Le lac de Garde, le plus grand lac italien, a atteint son niveau le plus bas depuis 1953 : il n’est plus qu’à 45,8 centimètres au-dessus du zéro hydrométrique, soit l’altitude au-dessus du niveau moyen de la mer établie comme référence conventionnelle pour ce bassin, contre une moyenne de 109 centimètres sur les 70 dernières années. C’est ce qu’indiquent les données du satellite Sentinel-2, qui fait partie de l’observatoire européen de la sécheresse du programme Copernicus, géré par la Commission européenne et l’Agence spatiale européenne.
Le lac de Garde est un réservoir d’eau douce essentiel et son abaissement menace désormais sa capacité à soutenir l’agriculture, les communautés locales, le tourisme et la navigation.
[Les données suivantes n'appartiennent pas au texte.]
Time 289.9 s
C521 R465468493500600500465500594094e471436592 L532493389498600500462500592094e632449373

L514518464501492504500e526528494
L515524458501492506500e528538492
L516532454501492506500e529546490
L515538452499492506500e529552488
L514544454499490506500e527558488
Le lac de Garde ou Benaco est le plus grand lac italien, avec une superficie d’environ 370 kilomètres carrés, le troisième en profondeur après le lac de Côme et le lac Majeur. Le niveau d’eau moyen de Garda, qui est d’environ 65 mètres au-dessus du niveau de la mer, subit des variations saisonnières assez limitées, surtout par rapport aux autres grands lacs préalpins : cela rend la baisse récente encore plus inquiétante.
Le nouvel instantané du lac capturé par les satellites s’ajoute aux autres qui témoignent du risque de sécheresse en Italie et en Europe : la photographie du Pô prise par la constellation Cosmo-SkyMed, par l’Agence spatiale italienne et le ministère de la Défense, date d’il y a quelques semaines, ce qui témoigne des changements survenus dans la rivière en raison de la sécheresse. De même, les images du satellite Smos de l’Agence spatiale européenne montrent que, dans une grande partie du sud-ouest de l’Europe, l’humidité du sol est inférieure à la moyenne, en raison d’un hiver particulièrement sec et du deuxième plus chaud jamais enregistré.